Right, seeding from a corpus (and the tooling to build and maintain a good corpus) are absolutely critical to getting useful information out of fuzzers for non-trivial operations.

chefski · September 25, 2023, 4:21pm

Out of interest and curiosity I've filed this issue against the framework to explore implementations of these concepts. I've also named a few testing patterns/techniques that would benefit from more complex machinery.

github.com/apple/swift-testing

Add a type for complex input generation that performs exploratory testing

opened 04:01PM - 25 Sep 23 UTC

SeanROlszewski

enhancement

### Description In order to support testing patterns where randomized input g…eneration is used to explore a program's state space (such as fuzz, differential, property-based, or mutation testing) we need to add some affordance to developers to specify the following: 1) The next value to pass into a `@Test` 2) A way to receive the prior value and test result as a result of executing `@Test` 3) A way to receive additional information, such as changes in code coverage, from the last `@Test` 4) A way to stop input generation based on some heuristic or predicate. Having these 4 items would be the essential set of primitives to really streamline the creation of tools like QuickCheck, libFuzzer, etc. with Swift Testing. Perhaps this could take the form of a protocol, potentially named `TestCaseInputGenerator`, that has the following shape: ```swift protocol TestCaseInputGenerator { associatedtype AdditionalContext func shouldStop<InputType>(given priorRun: (InputType, TestResult)?, additionalContext: AdditionalContext?) -> Bool func nextValue<InputType>(given priorRun: (InputType, TestResult)?, additionalContext: AdditionalContext?) -> InputType } ```` `AdditionalContext` can encapsulate data of interest to the test; previously tried values, their results, and other data like code coverage, crashes, etc. I'm filing this issue rather quickly, in between tasks, so apologizes in advance for oversights on the type signatures and compilability of the proposed API. :)

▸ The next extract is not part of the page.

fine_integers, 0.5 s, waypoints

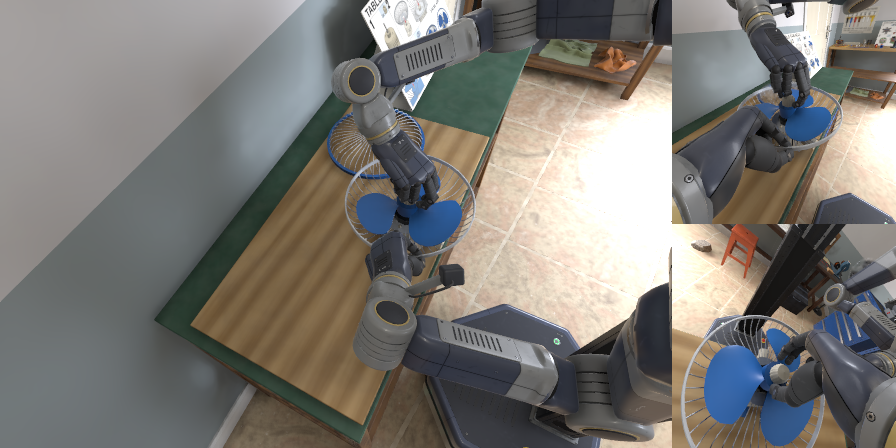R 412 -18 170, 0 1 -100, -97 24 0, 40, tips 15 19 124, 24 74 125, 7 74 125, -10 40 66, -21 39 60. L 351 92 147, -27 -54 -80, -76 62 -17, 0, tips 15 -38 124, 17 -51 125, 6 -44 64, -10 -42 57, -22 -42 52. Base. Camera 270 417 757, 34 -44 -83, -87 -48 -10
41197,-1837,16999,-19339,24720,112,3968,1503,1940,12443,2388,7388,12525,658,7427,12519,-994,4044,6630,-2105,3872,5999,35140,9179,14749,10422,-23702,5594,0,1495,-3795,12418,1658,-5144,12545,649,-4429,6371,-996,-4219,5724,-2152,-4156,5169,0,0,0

Jon_Shier · September 25, 2023, 4:33pm

This is really nice. I'd be interested in how much of an overall performance impact such dynamic output has on overall test time (when CPU bound rather than sleep). Different terminals have different performance characteristics here. For instance, Terminal on macOS shares a process between tabs, meaning the performance one tab can affect the others, or at least the output to the other tabs.

grynspan · September 25, 2023, 4:37pm

That's fair enough, and not something I was aware of in libFuzzer! I do think it'd be possible to implement something similar in swift-testing without needing to link to libFuzzer.

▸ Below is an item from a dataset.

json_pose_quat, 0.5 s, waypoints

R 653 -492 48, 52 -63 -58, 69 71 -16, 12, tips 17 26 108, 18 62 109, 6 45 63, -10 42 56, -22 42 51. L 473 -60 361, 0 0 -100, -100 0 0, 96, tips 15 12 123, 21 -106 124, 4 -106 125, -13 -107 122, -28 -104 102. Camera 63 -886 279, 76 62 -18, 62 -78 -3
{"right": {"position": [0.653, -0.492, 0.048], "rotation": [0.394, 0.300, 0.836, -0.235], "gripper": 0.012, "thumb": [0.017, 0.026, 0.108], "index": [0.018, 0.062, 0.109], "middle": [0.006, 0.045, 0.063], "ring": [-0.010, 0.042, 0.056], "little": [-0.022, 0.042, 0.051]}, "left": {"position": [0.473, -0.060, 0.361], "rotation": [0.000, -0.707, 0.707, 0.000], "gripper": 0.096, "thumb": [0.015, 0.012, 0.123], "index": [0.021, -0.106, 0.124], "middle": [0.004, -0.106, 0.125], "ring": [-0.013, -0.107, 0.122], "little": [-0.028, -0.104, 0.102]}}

rauhul · September 25, 2023, 4:45pm

I don't know that there is huge value in rewriting libFuzzer instead of just using it. It already isn't even too hard to use from Swift.

Passing -[f]sanitize=address to both swiftc and ld + using @_silgen_name("LLVMFuzzerRunDriver") gets you most of the way there, the rest of the work is designing a nice API over libFuzzer for Swift.

@codafi has a sketch of this somewhere you may be able to get started with.

allevato · September 25, 2023, 5:01pm

swift-protobuf also has fairly robust usage of libFuzzer that (IMO) serves as a good real-world example.